Latino and Local Pressure Prompts Shift by Senators De Leon and Lara on Statewide Bag Ban

ban-the-bag-351This year marks a turning point for California’s economic and political future as Latinos are set to surpass white non-Hispanics for the first time to become a plurality of the state population. This demographic shift presents new opportunities for Latino communities and their elected officials to shape our state’s legislative agenda and continue California’s important role as a national thought leader, innovator, and policy incubator.

Last week’s about-face by Senators Kevin De Leon and Ricardo Lara to co-author SB 270, the statewide ban on polluting single-use plastic bags, came in part because Latinos led local communities’ demand for the bill’s passage. The announcement of the breakthrough for the statewide bag ban by Senator Alex Padilla, also an Angeleno, coincided with a statement by the Latino Coalition for a California Bag Ban supporting the effort.

Latinos in the Los Angeles districts of both senators also played a critical role conveying supporter’s voices on the urgency and importance of the statewide bag ban to the public, the press, and policy makers.

Latinos were among local activists who passed a series of 15 neighborhood council resolutions throughout Los Angeles calling for the statewide ban. Several cited the abundance of single-use bags lining the Los Angeles River, which flows through communities represented by De Leon and Lara, and highlighted the need for a statewide policy to reinforce local bag bans and reduce trash in waterways.

More than 90 California localities have banned single-use plastic bags. Los Angeles, the largest city to do so, imposed its ban beginning this year following similar bans throughout Southern California, including Long Beach, Pasadena, Huntington Beach, and unincorporated Los Angeles County.

The sophisticated push from the community thwarted efforts by polluters and their public-relations team to distort the issue with cliche arguments that pit jobs against the environment.
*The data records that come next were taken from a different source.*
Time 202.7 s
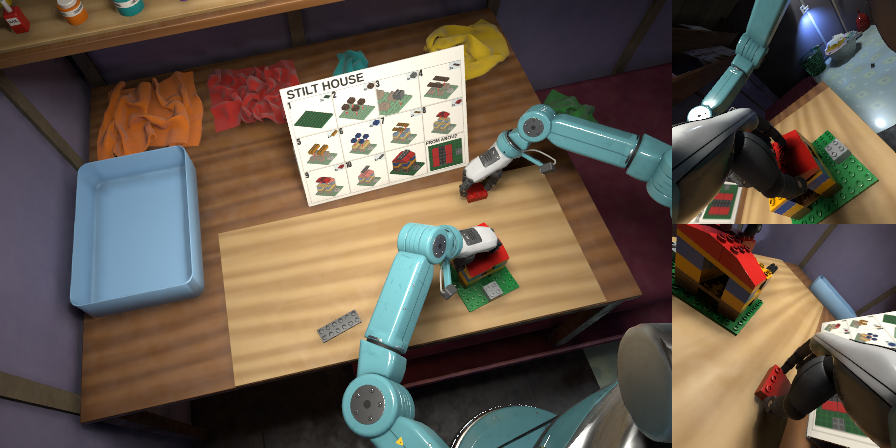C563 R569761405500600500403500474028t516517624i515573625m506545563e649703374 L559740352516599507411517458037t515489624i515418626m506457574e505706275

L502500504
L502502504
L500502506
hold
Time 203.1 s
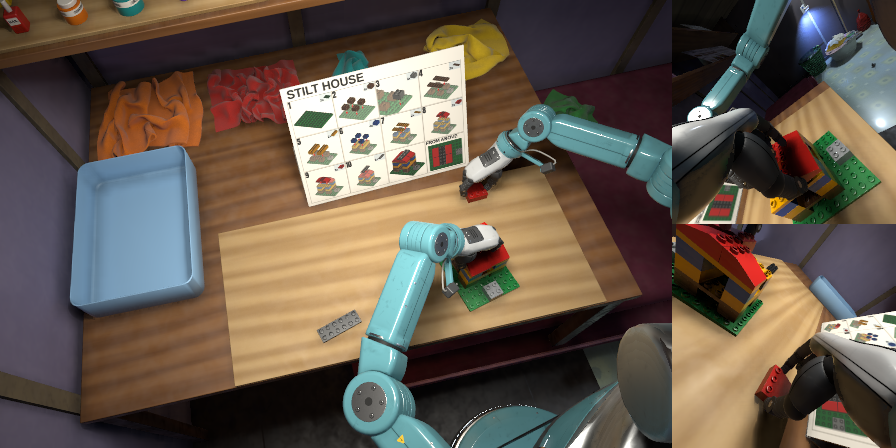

Supervisor Gloria Molina, who represents unincorporated East Los Angeles, noted in a recent oped that, since the dawn of the environmental movement, opponents have tried to stop progress by exaggerating economic impacts. (SB 270} opponents claimed over 350 jobs would be lost — when the actual number turned out to be around 15.

Recent polls indicate that Latinos by wide margins back legislation to curb pollution, climate change, and other environmental problems.  Only support for immigration reform surpasses Latinos’ pro-environment values.

Latinos understand that protecting our environment is not an obstacle to growing successful businesses. Supporting green solutions and products, like reusable bags and the state’s growing industry to manufacture and market them, creates much-needed jobs.

The emergence of a strong anti-pollution, pro-environment voice within the Latino community – able to break through industry talking points and hold lawmakers accountable – is over due for Los Angeles and California. Humane and earth-friendly resolutions to many complex policy issues, from airborne toxin eradication to water safety and sustainability, are more likely to succeed with engaged, progressive grassroots leadership from Latino communities throughout our state.

Passage of SB 270 will signify a turning point for California’s Latinos, who now embrace their crucial role as leaders in the environmental movement.

Richard Xavier Corral


  1. John McMahon says

    I quit using these single-use bags years ago. I just bring my own; it is that simple. I am happy that community members are taking the lead since our elected officials on this side of town can’t seem to get it together.

  2. alwaysthink says

    I live in a county that imposed a 10 cent bag charge a couple of years ago. I has worked. If you really, really need a bag you can buy one. But it’s not done very much as we all now carry our reuseable bag.